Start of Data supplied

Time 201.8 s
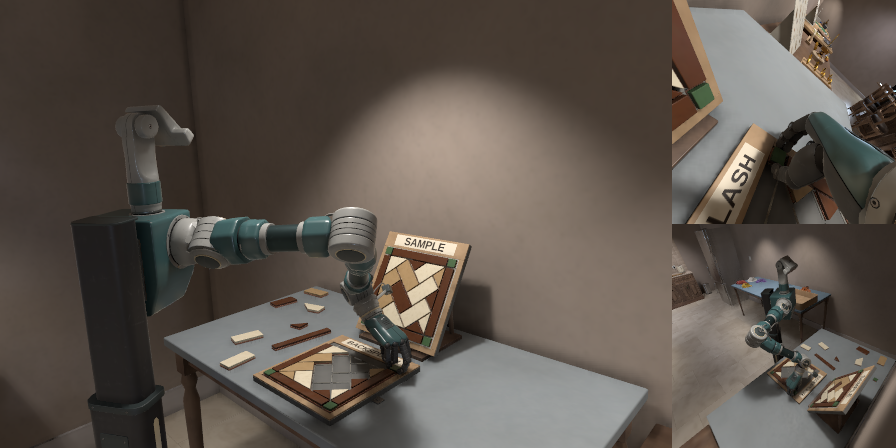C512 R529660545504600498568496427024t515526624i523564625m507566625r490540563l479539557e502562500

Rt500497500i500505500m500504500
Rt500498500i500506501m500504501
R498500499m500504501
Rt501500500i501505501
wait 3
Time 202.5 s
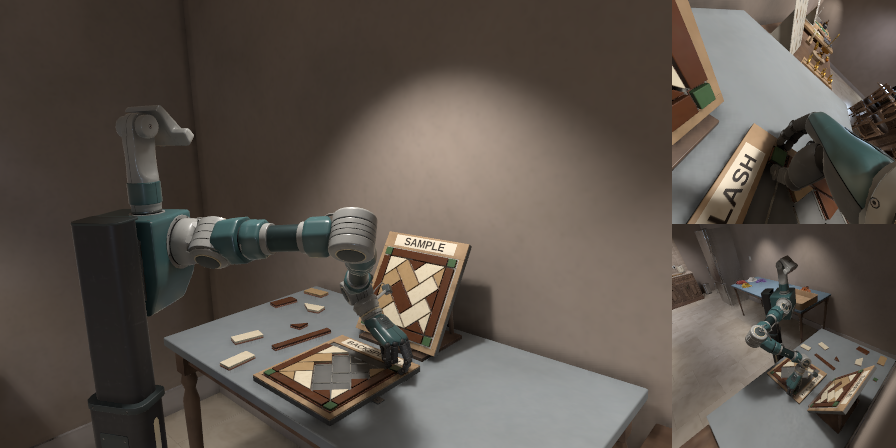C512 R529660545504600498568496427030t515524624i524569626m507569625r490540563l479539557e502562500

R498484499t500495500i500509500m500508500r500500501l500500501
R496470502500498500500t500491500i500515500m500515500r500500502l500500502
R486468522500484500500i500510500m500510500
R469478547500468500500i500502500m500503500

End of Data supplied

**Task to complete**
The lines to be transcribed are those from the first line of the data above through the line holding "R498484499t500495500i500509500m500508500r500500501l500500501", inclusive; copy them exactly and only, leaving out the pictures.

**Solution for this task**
Time 201.8 s
C512 R529660545504600498568496427024t515526624i523564625m507566625r490540563l479539557e502562500

Rt500497500i500505500m500504500
Rt500498500i500506501m500504501
R498500499m500504501
Rt501500500i501505501
wait 3
Time 202.5 s
C512 R529660545504600498568496427030t515524624i524569626m507569625r490540563l479539557e502562500

R498484499t500495500i500509500m500508500r500500501l500500501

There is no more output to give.